Converting unusual XML file to CSV using Python-CodePudding

I'm having an issue with my XML file. I would like to achieve the same as in: https://www.delftstack.com/howto/python/xml-to-csv-python/

However, my XML file looks a bit different, for example:

<students>
<student name="Rick Grimes" rollnumber="1" age="15"/>
<student name="Lori Grimes" rollnumber="2" age="16"/>
<student name="Judith Grimes" rollnumber="4" age="13"/>
</students>

The code specified in the link does not work with this formatting.
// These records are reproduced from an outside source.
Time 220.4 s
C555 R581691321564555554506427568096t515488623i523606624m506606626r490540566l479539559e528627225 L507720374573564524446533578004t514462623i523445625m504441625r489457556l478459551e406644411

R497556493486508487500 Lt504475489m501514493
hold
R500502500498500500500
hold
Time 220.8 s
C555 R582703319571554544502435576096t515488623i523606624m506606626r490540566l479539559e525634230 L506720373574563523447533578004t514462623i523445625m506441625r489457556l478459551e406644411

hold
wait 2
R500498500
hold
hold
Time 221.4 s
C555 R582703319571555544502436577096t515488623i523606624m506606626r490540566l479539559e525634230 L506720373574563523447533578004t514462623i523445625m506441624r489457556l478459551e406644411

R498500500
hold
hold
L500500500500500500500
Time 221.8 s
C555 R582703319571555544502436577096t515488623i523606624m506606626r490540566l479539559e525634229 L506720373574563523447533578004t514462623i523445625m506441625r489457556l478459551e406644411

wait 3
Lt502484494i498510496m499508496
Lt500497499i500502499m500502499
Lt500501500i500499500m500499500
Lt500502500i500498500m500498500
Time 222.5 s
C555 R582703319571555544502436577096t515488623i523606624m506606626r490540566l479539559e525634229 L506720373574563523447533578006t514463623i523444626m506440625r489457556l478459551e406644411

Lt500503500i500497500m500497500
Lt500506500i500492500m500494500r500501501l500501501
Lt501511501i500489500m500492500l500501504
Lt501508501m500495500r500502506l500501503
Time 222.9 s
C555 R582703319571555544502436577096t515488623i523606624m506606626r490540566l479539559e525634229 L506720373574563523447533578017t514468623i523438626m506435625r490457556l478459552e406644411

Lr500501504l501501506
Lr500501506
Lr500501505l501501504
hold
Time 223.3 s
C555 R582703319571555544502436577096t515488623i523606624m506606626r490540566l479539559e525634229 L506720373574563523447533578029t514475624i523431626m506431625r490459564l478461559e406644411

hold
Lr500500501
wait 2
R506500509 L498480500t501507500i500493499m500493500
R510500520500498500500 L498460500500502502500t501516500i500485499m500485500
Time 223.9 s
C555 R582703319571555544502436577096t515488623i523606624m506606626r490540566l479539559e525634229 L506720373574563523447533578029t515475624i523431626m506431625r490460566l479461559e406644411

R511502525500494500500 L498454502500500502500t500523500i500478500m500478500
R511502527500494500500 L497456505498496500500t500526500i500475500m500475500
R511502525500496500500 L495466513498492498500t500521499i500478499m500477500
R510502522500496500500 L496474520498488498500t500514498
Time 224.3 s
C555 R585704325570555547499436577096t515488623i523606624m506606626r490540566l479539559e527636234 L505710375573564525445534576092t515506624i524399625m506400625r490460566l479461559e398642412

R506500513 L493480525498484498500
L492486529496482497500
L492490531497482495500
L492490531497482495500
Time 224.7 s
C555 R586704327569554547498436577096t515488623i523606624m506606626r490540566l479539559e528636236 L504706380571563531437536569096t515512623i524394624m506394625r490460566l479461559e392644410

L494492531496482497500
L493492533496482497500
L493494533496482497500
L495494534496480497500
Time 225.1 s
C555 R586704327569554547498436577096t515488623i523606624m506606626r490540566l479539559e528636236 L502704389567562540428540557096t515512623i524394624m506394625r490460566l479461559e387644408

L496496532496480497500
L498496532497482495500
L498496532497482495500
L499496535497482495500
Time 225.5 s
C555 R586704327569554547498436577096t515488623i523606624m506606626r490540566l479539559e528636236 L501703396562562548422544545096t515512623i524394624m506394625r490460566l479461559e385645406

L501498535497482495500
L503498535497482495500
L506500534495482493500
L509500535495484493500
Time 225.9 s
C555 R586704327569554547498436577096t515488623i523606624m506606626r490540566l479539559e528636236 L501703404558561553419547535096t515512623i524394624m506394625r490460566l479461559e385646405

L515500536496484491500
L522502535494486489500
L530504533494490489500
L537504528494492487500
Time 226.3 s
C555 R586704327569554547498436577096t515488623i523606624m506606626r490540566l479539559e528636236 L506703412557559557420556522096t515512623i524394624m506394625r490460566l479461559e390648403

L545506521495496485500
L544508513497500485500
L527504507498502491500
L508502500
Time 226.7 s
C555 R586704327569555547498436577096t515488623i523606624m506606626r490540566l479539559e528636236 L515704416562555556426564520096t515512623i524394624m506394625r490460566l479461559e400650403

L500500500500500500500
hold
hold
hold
from xml.etree import ElementTree

tree = ElementTree.parse("input.xml")
root = tree.getroot()

for student in root:
    name = student.find("name").text
    roll_number = student.find("rollnumber").text
    age = student.find("age").text
    print(f"{name},{roll_number},{age}")

I have very little coding experience, so hoping someone on here can help me out.

Expected result:

Rick Grimes,1,15 Lori Grimes,2,16 Carl Grimes,3,14 Judith Grimes,4,13

Actual result:

AttributeError: 'NoneType' object has no attribute 'text'

CodePudding user response：

text refers to the actual text of the tag. To make it clear:

<student> text here </student>

You don't have any here since your tags are autoclosing. What you are looking for is the tag attribute attrib: doc here

Something like this should help you get what you're looking for:

for student in root:
    print(student.attrib)

CodePudding user response：

You cannot get the text if there aren't any text to get. Instead you want to use .attrib[key] as you have the values as attributes.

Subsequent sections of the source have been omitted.